The glasses are delivered through a distribution program that involves teaming up with schools in developing countries. Teachers in the schools receive 1-2 hours training on how the glasses are adjusted, enabling them to show the children how to use them.

“You don’t need much training.” Prof. Silver noted. “If you train the teacher for several hours in how to apply them, they can then train children in class, so it is a very intuitive thing to do.”

Prof. Silver stressed that the glasses have been rigorously tested prior to being delivered for use.

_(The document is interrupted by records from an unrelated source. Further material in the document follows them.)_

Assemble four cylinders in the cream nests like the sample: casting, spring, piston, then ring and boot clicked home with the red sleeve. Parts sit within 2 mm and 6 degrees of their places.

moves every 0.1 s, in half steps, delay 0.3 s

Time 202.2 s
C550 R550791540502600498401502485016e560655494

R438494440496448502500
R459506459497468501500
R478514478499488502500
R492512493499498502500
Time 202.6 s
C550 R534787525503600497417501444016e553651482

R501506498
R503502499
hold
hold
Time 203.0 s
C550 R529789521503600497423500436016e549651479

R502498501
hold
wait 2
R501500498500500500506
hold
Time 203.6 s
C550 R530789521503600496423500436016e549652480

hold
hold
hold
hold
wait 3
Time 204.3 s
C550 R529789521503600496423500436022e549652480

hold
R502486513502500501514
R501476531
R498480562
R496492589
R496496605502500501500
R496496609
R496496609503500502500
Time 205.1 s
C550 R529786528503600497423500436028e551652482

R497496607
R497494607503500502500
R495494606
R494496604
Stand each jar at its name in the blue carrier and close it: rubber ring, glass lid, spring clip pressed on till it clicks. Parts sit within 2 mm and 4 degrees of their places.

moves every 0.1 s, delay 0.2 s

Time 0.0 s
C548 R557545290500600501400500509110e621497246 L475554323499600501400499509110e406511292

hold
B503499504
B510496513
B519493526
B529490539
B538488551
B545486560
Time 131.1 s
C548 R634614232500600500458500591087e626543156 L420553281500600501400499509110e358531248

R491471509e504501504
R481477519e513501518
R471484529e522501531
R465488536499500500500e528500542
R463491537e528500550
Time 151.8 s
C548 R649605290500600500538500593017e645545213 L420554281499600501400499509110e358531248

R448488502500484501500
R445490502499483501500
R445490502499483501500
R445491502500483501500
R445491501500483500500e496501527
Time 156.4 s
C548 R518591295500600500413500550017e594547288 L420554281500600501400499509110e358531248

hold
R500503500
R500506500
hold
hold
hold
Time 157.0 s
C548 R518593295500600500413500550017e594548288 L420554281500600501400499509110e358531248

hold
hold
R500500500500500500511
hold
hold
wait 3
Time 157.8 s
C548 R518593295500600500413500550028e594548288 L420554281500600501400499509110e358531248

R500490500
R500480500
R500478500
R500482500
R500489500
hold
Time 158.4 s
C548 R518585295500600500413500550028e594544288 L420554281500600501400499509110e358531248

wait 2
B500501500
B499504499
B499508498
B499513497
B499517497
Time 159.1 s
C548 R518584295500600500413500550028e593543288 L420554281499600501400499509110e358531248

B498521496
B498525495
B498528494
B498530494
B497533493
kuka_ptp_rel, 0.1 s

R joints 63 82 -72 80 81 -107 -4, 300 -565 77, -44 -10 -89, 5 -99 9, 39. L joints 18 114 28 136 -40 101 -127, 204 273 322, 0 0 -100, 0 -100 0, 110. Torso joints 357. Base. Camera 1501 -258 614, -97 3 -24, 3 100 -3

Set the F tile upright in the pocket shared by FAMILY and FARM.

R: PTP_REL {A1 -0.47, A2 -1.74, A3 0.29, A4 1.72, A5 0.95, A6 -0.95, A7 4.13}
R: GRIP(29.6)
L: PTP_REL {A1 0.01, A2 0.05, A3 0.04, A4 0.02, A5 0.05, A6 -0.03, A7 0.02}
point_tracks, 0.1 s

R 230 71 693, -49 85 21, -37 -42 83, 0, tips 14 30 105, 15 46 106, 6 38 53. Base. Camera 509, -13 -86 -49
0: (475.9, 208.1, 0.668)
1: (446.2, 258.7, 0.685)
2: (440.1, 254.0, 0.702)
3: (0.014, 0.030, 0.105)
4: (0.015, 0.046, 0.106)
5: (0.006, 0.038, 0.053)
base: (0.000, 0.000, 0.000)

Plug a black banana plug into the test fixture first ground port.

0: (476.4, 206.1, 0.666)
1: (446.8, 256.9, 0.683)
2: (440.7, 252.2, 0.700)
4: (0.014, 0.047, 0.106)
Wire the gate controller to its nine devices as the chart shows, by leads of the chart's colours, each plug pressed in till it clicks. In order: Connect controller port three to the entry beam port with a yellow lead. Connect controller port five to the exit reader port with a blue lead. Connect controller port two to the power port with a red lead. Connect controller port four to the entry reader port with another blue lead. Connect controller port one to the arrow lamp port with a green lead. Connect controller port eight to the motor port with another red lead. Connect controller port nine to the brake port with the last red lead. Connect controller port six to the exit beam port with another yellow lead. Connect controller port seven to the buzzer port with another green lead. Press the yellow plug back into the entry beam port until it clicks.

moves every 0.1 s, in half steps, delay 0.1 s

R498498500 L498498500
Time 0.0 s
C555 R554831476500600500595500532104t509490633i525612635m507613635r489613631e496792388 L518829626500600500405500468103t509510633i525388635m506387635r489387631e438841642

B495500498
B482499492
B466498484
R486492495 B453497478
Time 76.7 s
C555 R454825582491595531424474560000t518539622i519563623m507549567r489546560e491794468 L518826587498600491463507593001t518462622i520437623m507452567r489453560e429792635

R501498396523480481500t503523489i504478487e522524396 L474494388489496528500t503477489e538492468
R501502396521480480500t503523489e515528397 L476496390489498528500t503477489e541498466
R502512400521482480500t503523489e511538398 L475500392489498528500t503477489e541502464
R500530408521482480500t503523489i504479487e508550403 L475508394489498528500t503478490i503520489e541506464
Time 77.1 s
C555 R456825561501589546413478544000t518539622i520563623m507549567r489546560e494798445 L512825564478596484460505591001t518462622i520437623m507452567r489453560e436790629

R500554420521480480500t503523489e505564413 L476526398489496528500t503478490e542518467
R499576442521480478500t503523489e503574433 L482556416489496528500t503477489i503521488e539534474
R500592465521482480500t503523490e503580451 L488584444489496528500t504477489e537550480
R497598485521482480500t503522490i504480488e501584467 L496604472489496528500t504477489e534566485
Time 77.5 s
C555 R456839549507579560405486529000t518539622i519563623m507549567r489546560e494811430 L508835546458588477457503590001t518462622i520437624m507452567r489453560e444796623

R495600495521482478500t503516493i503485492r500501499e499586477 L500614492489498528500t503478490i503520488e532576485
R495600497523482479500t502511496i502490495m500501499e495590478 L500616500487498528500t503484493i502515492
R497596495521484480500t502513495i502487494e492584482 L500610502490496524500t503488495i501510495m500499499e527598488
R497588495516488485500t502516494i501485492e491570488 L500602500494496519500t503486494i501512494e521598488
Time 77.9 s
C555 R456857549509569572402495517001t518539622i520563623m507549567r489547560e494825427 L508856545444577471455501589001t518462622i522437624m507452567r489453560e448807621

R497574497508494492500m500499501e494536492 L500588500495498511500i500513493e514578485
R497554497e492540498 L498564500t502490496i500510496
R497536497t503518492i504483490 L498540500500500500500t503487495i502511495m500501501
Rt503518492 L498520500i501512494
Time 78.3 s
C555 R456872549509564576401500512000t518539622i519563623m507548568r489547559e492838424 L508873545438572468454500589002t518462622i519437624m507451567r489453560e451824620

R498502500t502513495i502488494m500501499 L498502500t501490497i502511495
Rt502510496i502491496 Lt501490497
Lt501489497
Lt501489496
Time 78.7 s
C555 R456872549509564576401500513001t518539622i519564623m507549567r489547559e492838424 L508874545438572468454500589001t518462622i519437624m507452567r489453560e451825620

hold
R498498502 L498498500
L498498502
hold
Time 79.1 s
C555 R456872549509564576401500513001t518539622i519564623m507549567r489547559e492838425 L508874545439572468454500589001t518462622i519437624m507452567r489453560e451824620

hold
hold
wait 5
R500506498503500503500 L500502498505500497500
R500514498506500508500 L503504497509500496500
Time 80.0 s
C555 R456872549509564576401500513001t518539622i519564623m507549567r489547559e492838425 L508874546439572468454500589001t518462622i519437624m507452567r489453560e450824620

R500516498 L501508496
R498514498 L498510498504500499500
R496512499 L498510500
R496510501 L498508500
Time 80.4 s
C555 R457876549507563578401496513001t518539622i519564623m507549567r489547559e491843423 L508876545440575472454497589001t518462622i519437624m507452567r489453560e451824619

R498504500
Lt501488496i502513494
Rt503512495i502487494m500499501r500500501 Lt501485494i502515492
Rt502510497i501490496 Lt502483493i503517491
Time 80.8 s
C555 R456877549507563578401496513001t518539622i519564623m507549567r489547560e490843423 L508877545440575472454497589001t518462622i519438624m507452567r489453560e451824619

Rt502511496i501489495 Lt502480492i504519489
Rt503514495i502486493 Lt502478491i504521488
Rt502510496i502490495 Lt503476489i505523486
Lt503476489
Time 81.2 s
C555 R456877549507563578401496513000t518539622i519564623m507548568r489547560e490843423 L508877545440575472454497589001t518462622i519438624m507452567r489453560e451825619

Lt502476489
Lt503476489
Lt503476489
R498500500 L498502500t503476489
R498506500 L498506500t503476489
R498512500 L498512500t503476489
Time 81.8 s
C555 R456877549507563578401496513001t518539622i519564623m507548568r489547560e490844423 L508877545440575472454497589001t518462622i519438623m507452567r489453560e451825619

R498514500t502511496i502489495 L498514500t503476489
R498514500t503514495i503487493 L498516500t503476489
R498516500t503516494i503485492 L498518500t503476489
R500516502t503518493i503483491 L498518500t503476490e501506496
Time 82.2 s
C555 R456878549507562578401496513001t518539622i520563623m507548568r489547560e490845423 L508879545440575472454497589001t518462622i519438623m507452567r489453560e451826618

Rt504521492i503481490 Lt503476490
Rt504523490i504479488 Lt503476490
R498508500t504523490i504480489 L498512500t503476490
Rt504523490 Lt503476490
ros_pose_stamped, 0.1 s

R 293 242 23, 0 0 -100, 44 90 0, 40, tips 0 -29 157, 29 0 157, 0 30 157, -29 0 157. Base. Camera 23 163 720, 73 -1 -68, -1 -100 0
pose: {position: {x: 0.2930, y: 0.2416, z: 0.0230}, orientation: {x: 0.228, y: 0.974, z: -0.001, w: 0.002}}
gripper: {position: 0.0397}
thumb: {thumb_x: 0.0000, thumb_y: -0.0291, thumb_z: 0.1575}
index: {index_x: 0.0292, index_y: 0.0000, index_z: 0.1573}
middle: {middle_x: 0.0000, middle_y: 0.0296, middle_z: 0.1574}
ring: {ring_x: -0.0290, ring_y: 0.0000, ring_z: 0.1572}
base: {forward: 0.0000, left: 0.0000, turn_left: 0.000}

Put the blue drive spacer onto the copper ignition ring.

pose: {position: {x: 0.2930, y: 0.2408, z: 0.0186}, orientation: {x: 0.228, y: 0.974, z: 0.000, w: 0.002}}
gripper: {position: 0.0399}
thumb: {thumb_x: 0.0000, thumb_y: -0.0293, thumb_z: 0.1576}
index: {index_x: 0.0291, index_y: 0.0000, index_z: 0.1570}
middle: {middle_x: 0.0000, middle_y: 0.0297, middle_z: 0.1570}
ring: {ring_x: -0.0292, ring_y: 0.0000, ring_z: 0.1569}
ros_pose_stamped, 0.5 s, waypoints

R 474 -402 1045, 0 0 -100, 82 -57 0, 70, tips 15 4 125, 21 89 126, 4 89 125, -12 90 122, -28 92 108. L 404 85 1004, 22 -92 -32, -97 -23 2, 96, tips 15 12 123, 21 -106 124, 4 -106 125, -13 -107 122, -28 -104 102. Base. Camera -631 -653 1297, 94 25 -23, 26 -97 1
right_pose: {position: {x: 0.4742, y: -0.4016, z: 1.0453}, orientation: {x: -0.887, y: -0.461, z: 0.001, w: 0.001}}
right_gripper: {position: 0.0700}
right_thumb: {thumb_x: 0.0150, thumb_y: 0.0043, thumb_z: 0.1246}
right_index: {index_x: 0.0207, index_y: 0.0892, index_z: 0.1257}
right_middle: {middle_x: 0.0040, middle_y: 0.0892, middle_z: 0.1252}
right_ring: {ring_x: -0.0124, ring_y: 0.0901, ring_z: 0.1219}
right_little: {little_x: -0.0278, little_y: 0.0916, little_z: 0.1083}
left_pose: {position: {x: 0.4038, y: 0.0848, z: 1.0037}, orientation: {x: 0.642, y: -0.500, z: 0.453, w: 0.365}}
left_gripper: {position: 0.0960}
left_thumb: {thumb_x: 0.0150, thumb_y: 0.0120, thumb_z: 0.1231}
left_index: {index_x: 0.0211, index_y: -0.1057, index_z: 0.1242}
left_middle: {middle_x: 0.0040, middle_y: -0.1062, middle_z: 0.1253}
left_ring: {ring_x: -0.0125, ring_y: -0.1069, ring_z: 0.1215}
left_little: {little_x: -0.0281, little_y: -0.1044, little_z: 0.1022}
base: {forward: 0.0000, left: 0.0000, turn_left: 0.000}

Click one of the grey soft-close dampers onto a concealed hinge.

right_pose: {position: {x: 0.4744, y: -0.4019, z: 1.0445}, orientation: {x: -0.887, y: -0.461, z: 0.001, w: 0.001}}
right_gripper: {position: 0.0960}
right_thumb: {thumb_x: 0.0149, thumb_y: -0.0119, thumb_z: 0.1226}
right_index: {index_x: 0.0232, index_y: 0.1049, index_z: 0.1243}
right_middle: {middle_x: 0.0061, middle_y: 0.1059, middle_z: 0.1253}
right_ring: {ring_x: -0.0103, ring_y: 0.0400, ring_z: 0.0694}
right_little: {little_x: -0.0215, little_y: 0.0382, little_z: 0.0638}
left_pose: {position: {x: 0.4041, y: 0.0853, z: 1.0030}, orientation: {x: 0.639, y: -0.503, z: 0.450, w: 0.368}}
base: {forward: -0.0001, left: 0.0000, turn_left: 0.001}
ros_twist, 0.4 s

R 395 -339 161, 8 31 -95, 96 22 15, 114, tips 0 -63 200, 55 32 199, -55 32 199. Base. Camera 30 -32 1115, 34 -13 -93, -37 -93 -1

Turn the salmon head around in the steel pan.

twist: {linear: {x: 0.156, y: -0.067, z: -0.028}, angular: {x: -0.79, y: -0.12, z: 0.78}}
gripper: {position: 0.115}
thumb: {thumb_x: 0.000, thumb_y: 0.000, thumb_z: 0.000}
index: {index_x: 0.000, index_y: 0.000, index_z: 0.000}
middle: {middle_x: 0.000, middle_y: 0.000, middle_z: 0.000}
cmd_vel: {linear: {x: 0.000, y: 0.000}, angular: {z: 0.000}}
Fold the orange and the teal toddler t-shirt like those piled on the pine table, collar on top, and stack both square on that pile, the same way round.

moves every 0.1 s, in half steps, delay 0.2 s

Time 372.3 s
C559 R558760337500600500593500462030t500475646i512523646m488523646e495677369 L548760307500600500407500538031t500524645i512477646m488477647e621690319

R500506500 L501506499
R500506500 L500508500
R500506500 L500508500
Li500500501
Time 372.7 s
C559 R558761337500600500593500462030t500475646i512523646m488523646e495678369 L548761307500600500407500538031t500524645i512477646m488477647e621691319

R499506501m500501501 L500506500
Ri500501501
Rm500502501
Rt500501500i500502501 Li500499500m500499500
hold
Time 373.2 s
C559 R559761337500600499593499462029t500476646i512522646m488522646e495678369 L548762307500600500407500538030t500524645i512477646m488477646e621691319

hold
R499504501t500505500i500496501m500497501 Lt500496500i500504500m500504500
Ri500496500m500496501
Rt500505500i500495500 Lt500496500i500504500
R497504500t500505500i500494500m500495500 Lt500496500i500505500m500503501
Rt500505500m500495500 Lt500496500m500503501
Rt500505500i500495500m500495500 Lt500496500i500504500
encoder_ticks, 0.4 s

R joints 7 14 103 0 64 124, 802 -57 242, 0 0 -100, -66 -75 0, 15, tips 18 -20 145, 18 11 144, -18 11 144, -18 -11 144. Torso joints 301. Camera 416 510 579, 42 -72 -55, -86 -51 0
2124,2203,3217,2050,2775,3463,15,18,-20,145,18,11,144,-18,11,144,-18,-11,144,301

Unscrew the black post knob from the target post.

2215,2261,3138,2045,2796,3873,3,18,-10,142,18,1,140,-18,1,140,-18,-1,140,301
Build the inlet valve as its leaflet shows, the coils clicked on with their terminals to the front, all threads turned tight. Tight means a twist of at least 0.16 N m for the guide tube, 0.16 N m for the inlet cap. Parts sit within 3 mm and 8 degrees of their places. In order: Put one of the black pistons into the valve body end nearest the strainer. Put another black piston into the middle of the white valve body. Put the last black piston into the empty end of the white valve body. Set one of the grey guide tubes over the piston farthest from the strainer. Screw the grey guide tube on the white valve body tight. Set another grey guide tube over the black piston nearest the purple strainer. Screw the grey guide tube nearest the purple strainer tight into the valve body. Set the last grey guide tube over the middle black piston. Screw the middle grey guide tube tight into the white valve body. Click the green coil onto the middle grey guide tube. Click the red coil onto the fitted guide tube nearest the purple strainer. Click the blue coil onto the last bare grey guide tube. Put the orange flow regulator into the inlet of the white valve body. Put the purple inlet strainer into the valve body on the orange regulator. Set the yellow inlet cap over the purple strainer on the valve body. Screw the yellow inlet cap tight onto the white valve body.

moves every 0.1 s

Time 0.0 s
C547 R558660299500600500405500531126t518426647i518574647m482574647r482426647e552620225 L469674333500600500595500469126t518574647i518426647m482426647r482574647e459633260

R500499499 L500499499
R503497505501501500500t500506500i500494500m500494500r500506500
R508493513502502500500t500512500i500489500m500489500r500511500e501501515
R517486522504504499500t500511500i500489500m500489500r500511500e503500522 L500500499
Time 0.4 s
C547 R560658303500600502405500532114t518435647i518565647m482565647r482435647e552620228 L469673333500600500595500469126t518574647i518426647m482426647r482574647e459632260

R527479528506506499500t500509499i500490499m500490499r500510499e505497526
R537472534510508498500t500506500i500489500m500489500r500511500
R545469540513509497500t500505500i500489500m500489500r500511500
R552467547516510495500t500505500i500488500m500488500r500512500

“You should not distribute any self-adjustable eyewear until it has been tested at least to the standard of our published research, which means running a clinical trial of at least 500 people and looking at how well the particular device you’ve got works,” he told us.

“The ones we have created, we know they work, and our process and our recommended procedure is that everything should be clinically trialled before you actually deliver them.”

So what is the long-term goal with the Child Vision project? “The goal is to get the 100 million children who need glasses for their education to be corrected as quickly and as is feasible,” said Prof. Silver. “But it is a question of how much funding is available for it.”

“The device works and the procedure works, so it is how many can you make and it’s finding the funding to solve what is a very big international development problem,” he added.

CVDW and Dow Corning have set up a charity to raise funds to take the Child Vision project forward. A £10 ($15) donation will pay for a pair of self-adjustable glasses for one child in the developing world.

In developed countries such as the US and the UK, access to an optometrist is not normally an issue. This begs the question: would self-adjustable eyewear work in such countries? And would opticians be willing to sell such a product?

According to Prof. Silver, the answer to both of these questions is “yes.”

“Optometrists have a very important role; their role is not so much to provide you with glasses, it is to monitor your eye health,” he told us. “It’s very important to have access to optometrists and this is a device that can be sold through optometrists in the developed world, but when it becomes known that they are not very expensive, hopefully optometrists will sell them at a low price.”

Ultimately, Prof. Silver’s personal goal is to provide glasses to 1 billion adults and children in the developing world who have refractive error by the year 2020 – an ambitious goal, but one he believes is achievable.

“A lot of progress has been made; I now have a next-generation, high-fashion product in development and a production capability so that we can make a million or so a year. It still has to be scaled-up, but it is going in the right direction.”

It seems Prof. Silver’s creation has been welcomed with open arms. In 2013, the University of Oxford presented his work as part of their “Great Medical Discoveries and 800 Years of Oxford Innovation” exhibition.

What is more, the Child Vision glasses were voted best Design of the Year in 2013 by visitors to the UK’s Design Museum.

But of course, it is the users of the glasses themselves who are likely to hold the greatest respect and appreciation for Prof. Silver’s design. What may be a simple pair of specs to some people is completely life-altering for those in the developed world.